Years later Barak’s top advisors would come to lament the role they played in creating that spin. As Peter Beinart notes in his book, The Crisis of Zionism, Barak aide Tal Ziberstein admitted that the “no-partner” campaign was one of the things he regretted most. Eldad Yaniv, Barak’s former campaign adviser and well known politico who has worked closely with politicians of all stripes added: “Ten years later, there are still people who say, ‘We gave them everything at Camp David and got nothing.’ That is a flagrant lie… I was one of the people behind this false and miserable spin. It may have been justified to a certain extent to stir the Palestinians to revive the negotiations, but it’s false.”

But by the time Barak’s aides came clean, it was too late. The death knell of the Israeli peace camp, whose entire raison d’être was to take part in negotiations in good faith with a Palestinian partner, had been sounded.

The “no partner” motto reverberates to this very day. Just weeks ago, Zionist Union Chairman Isaac “Buji” Herzog presented his party’s new diplomatic program at Tel Aviv’s Institute for National Security Studies. According to the plan, Israel would complete the separation barrier first erected by Ariel Sharon in the early 2000s, building it around existing settlement blocs so as to annex them to Israel. It would also give more autonomy to Palestinians in Areas A and B of the West Bank (Area A is under full control of the Palestinian Authority, Israel handles security control in Area B), and push off East Jerusalem neighborhoods such as Issawiya and Shuafat — which have been under Israeli control since 1967 — to the Palestinian Authority.

Opposition leader Isaac Herzog addresses the annual Herzliya Conference, June 7, 2015. (photo: Erez Harodi/Herzliya Conference)
Opposition leader Isaac Herzog addresses the annual Herzliya Conference, June 7, 2015. (photo: Erez Harodi/Herzliya Conference)

Herzog also criticized the Netanyahu’s government for being too soft on the Gaza Strip, where he claims the government is only bombing empty spaces rather than human beings.

“That is the kind of co-existence that is possible right now,” Herzog told the crowd, as if Zilberstein and Yaniv themselves wrote the speech. There is nothing “new” in Herzog’s vision — upon closer examination it looks to be the Netanyahu doctrine on steroids.

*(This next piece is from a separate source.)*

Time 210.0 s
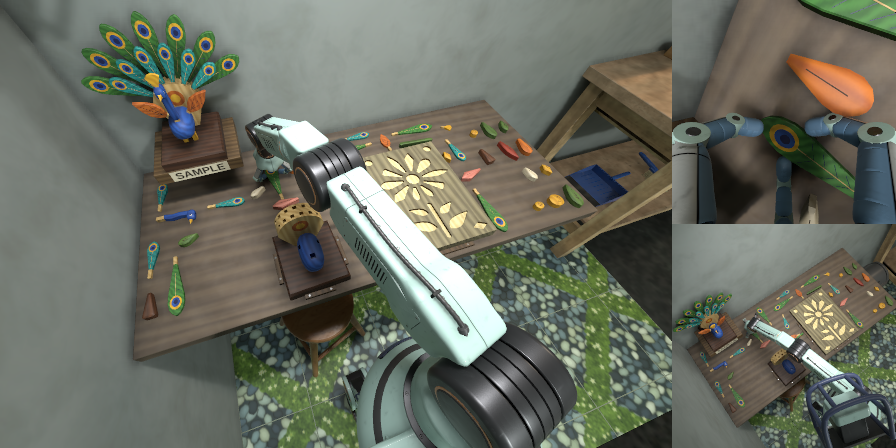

More than that, however, it is reminder not only that the Israeli Left has never fully recovered from Barak’s self-sabotage, but that it has played a crucial role — perhaps just as crucial as the Right — in burying any chances for the two-state solution.

One couldn’t help but laugh along with Prime Minister Netanyahu last week when he mocked Herzog in the Knesset plenum: “Good morning Buji, I’m glad you have woken up. Good morning Labor, welcome to the Middle East. The alarm clock has rung and maybe you’re beginning to understand where we live.”

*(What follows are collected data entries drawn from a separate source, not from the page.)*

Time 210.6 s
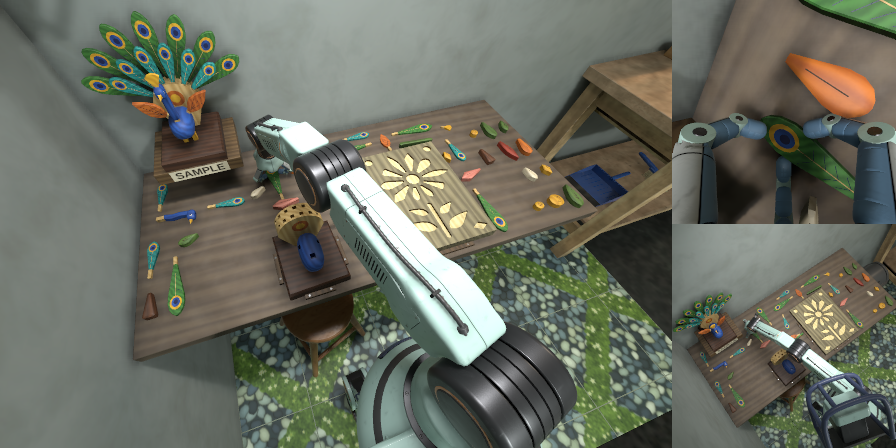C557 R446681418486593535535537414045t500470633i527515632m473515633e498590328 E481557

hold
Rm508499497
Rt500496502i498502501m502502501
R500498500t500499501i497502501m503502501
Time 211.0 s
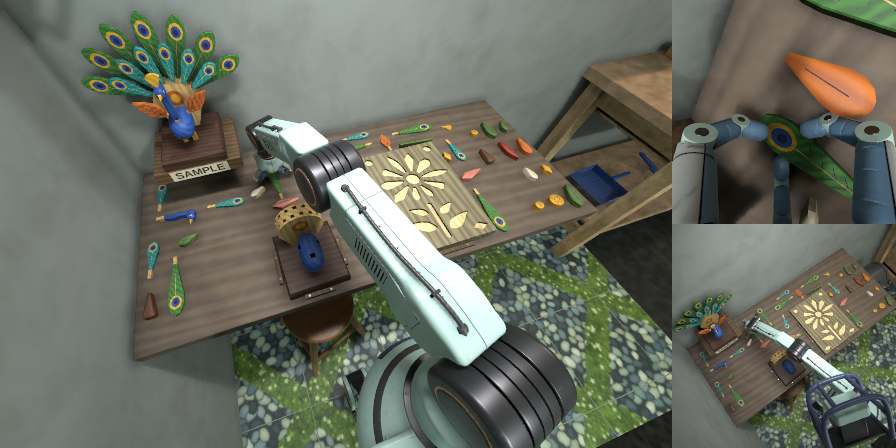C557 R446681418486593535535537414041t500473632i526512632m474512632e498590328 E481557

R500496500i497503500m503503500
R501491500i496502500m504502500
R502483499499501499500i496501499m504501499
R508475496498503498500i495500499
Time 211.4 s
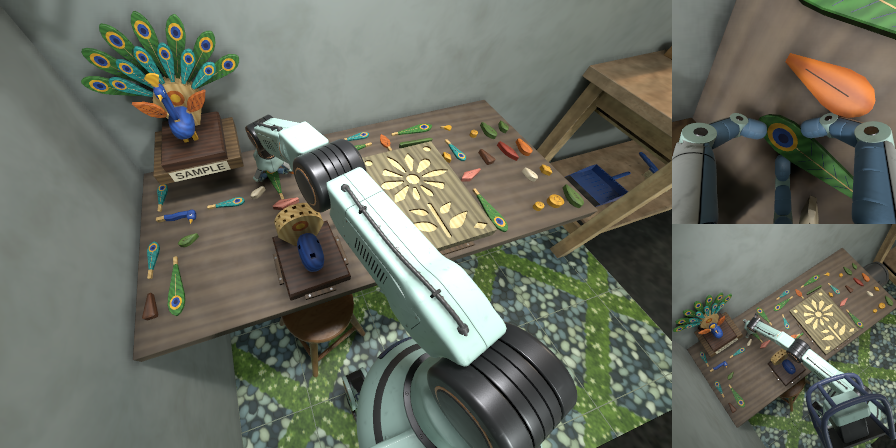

In some sense, one can chalk up Netanyahu’s seemingly endless grip on the premiership to the groundwork laid years ago by Herzog’s own party. Instead of proposing a real end to Israel’s military dictatorship in the West Bank, Herzog proposes a plan built on 15-year-old stilts made of spin that should have collapsed long ago. Instead of calling on his opposition to put up a fight against ethnic separation, Herzog and his party have doubled down and adopted the “no partner” adage in a cynical attempt to sway voters away from Netanyahu.

When it comes to received political wisdom, narrative nearly always wins over facts. But for those who believe Palestinians and Israelis can live in this land as equals, the truth is essential. And when our so-called leaders — the ones who call themselves “leftists” — try to convince us otherwise with spin and lies, it’s on us to fight back.